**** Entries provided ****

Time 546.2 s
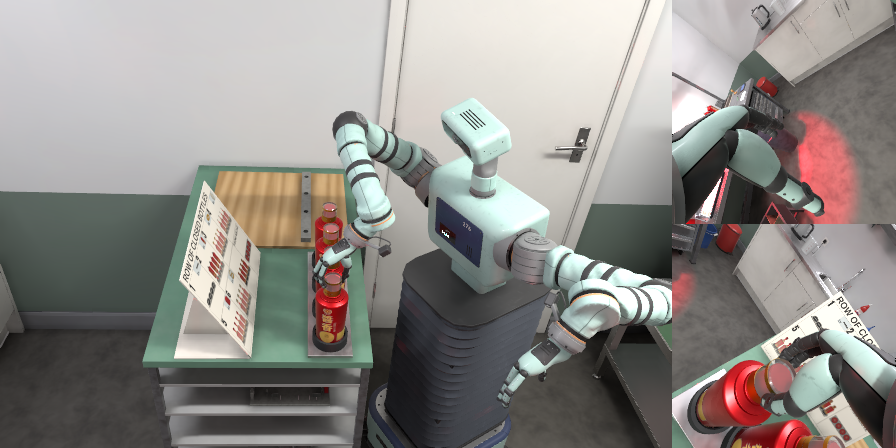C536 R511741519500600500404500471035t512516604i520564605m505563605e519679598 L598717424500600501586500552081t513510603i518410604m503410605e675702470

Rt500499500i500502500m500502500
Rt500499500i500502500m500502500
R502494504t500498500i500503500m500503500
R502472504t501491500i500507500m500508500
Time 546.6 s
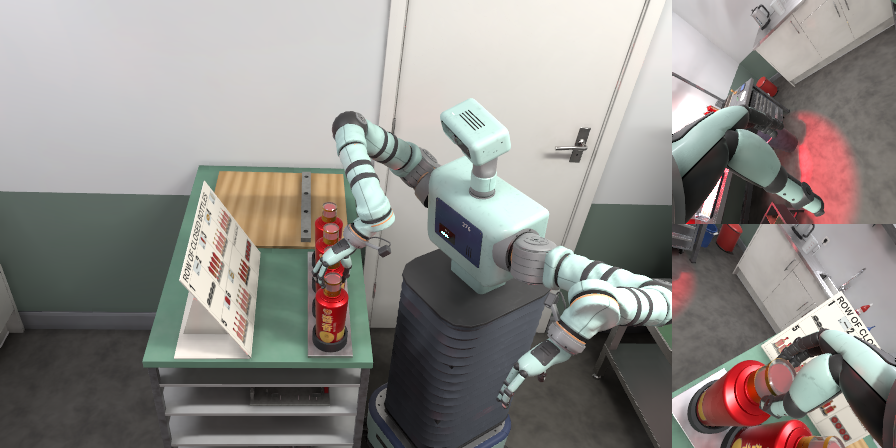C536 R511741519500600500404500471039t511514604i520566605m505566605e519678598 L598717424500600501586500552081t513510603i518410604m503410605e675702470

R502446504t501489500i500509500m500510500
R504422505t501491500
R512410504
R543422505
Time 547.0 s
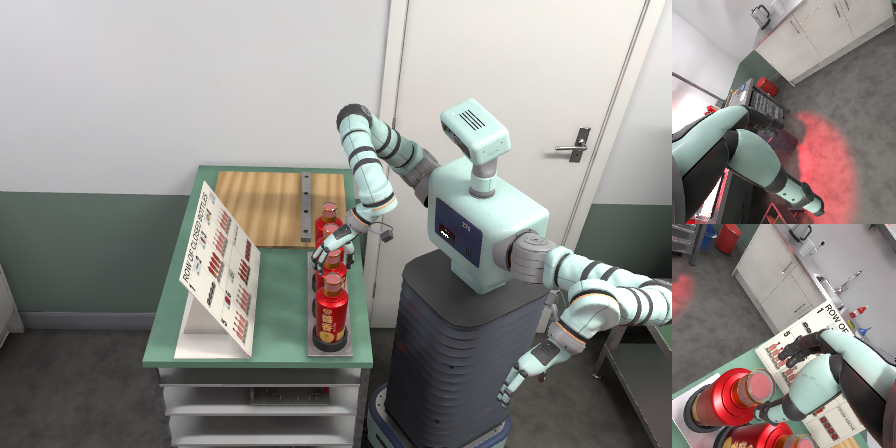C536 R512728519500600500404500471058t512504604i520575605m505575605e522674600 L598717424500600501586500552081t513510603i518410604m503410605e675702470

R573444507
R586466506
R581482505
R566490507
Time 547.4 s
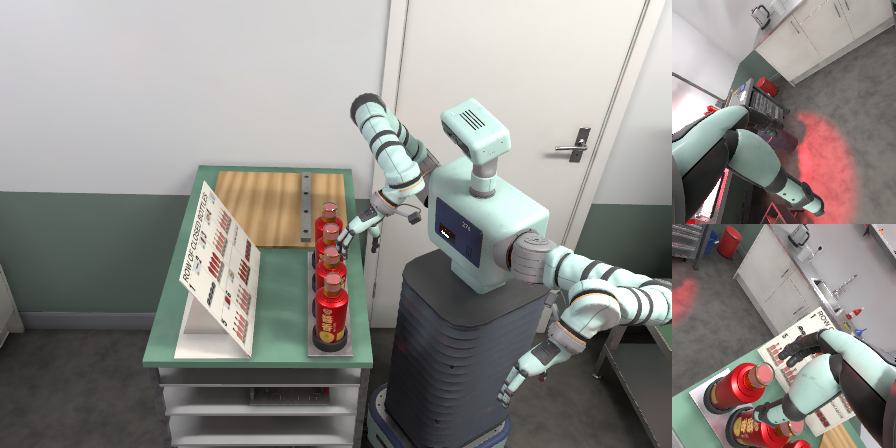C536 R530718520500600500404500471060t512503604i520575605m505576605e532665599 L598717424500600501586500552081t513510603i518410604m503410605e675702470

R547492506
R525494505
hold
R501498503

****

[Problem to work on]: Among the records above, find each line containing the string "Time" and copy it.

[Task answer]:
Time 546.2 s
Time 546.6 s
Time 547.0 s
Time 547.4 s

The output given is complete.